Circulating Follistatin-like 3 and its Association with Postpartum Cardiac Dysfunction and Severe Maternal Morbidity

Abstract Body (Do not enter title and authors here): Background: Hypertensive disorders of pregnancy (HDP) is a leading cause of pregnancy-related mortality in the United States and an important risk factor for postpartum cardiovascular disease (CVD). Previous animal data suggested that FSTL3 expression may be pathogenic in the development of cardiovascular dysfunction. The incidence of CVD during pregnancy has been increasing over time, which highlights the need to identify biomarkers that affect the development of the disease. We therefore hypothesized that peripartum FSTL3 levels would be associated with postpartum cardiovascular dysfunction and maternal morbidity.

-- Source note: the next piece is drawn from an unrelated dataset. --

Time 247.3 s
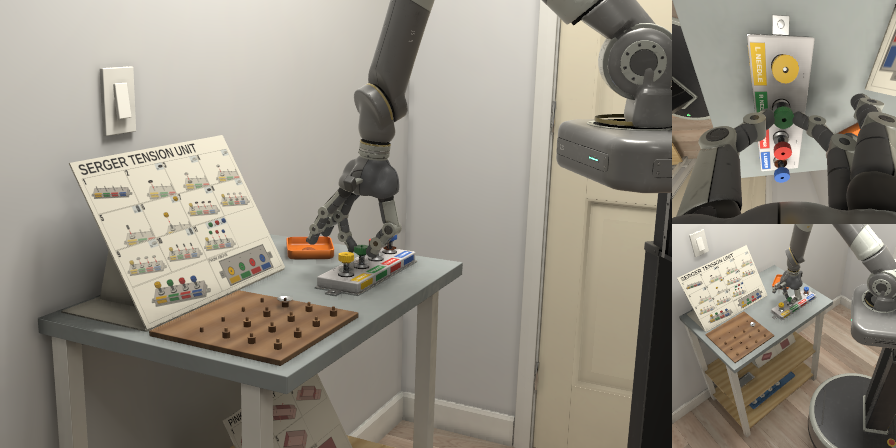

Methods: Pregnant patients age ≥ 18 years and singleton < 41 weeks with preeclampsia or superimposed preeclampsia who delivered at the University of Chicago between May 2017 and November 2020 were included in this observational cohort study. The primary outcome was cardiovascular dysfunction defined as postpartum hypertension, cardiomyopathy (confirmed with echocardiography and cardiology consult), and pulmonary edema (confirmed with chest radiography). The secondary outcome was severe maternal morbidity. Categorical data were assessed with chi-square or Fisher’s Exact test. The association between FSTL3 levels and postpartum CV dysfunction was assessed using multivariable logistic regression.


Results: Our study included 408 patients, of which 212 were diagnosed with HDP. The median age was 28 years old (IQR 23, 33), the median BMI was 33.4 (IQR 28.6, 39.3), and the majority were African American (67.1%). Elevated FSTL3 levels were associated with postpartum CV dysfunction (OR 1.02 [95% CI: 1.01, 1.04]; p < 0.001). After multivariable adjustment for delivery gestational age, maternal age, BMI, nulliparous, HDP, smoking, and diabetes, the association between FSTL3 and CVD persisted (p = 0.02). Table 1 outlines the association between FSTL3 and maternal/neonatal outcomes.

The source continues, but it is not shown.